AEBOX/Vicente Campos/–El mundo del boxeo está sumido en una profunda tristeza tras el fallecimiento del púgil checheno-ruso Abu Yusupov, quien perdió la vida a los 39 años en circunstancias trágicas en Berlín, Alemania. Yusupov, invicto en el ring con un récord de 9-0-1, fue víctima de un violento altercado en la estación de tren de Gesundbrunnen, donde, según el diario Tagesspiegel, fue apuñalado en el cuello durante una confrontación con un grupo de personas. A pesar de los esfuerzos de la policía por reanimarlo y su traslado urgente a un hospital, el boxeador no pudo superar sus heridas.
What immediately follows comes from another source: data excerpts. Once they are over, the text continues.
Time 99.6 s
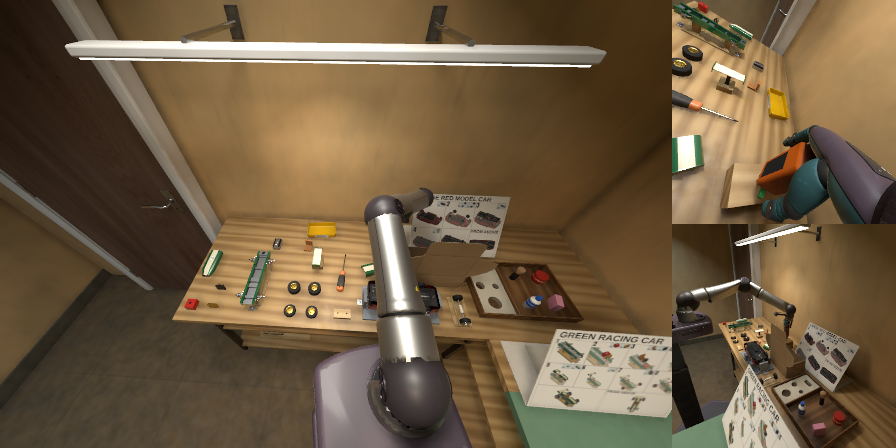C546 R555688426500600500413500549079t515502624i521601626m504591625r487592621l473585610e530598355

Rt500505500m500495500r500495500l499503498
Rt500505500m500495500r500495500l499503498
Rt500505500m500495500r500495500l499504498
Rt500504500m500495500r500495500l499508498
La noticia de su partida conmocionó a la comunidad del boxeo, desencadenando una ola de tributos en redes sociales y mensajes de condolencias de aficionados y colegas alrededor del mundo. “Descansa en paz, verdadero luchador, tu fuerza y corazón perdurarán”, escribió un seguidor. Otro añadió: “Tu espíritu seguirá con nosotros, campeón”. El Consejo Mundial de Boxeo (CMB) también expresó su dolor, destacando: “Lamentamos profundamente el fallecimiento de Abu Yusupov, un boxeador invicto cuya historia de perseverancia quedará grabada en nuestro deporte”.
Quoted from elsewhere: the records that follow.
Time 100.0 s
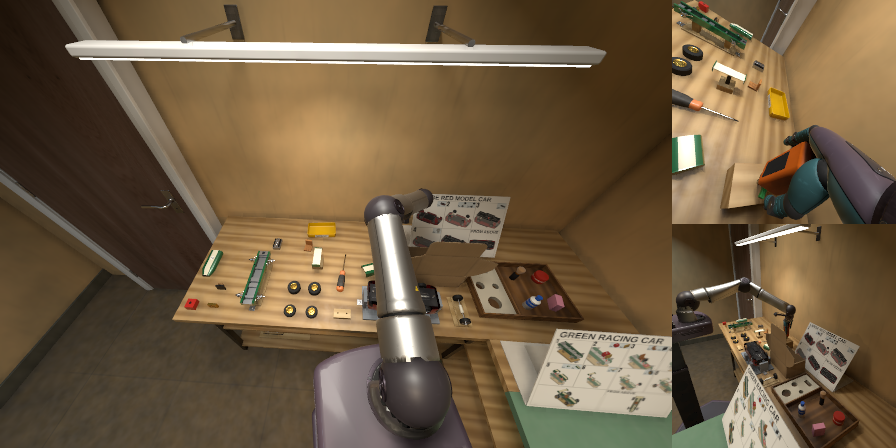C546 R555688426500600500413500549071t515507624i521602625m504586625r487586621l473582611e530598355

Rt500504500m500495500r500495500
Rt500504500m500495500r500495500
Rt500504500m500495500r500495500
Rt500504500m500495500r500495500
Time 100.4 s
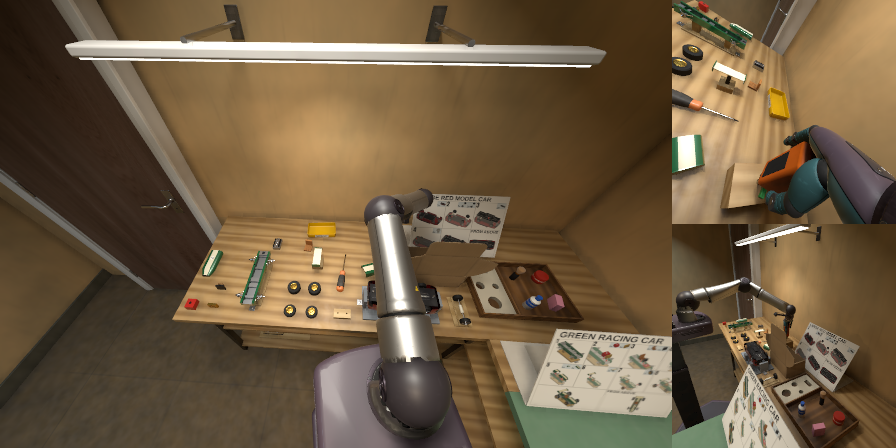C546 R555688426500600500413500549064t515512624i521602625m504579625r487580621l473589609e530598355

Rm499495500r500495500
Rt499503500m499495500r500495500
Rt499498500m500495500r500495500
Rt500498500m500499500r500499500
Yusupov, padre de tres hijos pequeños y esposo dedicado, deja tras de sí un legado de resiliencia y pasión. Su última pelea, en enero de 2025, lo vio imponerse por decisión a Giorgi Kandelaki, consolidando su estatus como una figura en ascenso. Desde su debut profesional en 2020, cuando noqueó a Benjamin Kunz en apenas 39 segundos, Yusupov acumuló nueve victorias, seis por la vía del KO, demostrando una combinación letal de potencia y técnica.
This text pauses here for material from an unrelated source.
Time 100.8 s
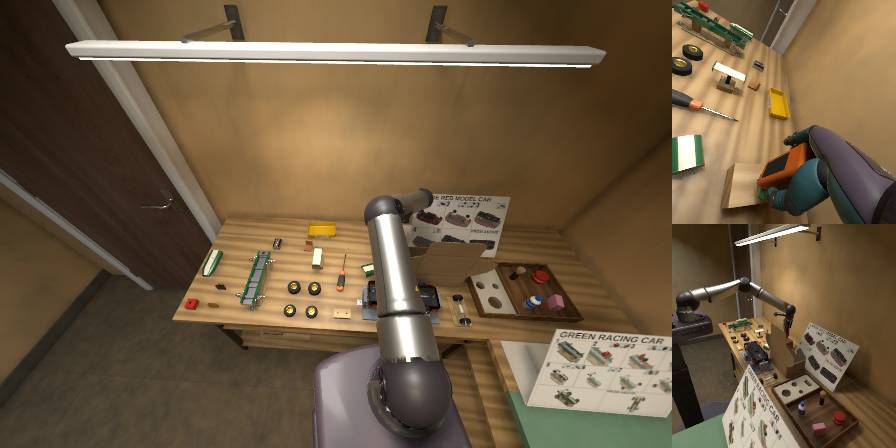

El WBC, liderado por su presidente Mauricio Sulaimán, envió sus condolencias a la familia y amigos de Yusupov, subrayando el impacto que el checheno tuvo en el boxeo. “Su amor por este deporte y su valentía inspiraron a muchos”, afirmó el organismo. Los detalles del altercado aún no están claros, y las autoridades continúan investigando las circunstancias que rodean esta tragedia.
Abu Yusupov no solo fue un guerrero en el ring, sino también un símbolo de lucha y dedicación en la vida. Su memoria vivirá en cada golpe y en cada aficionado que admiró su coraje. Descansa en paz, campeón.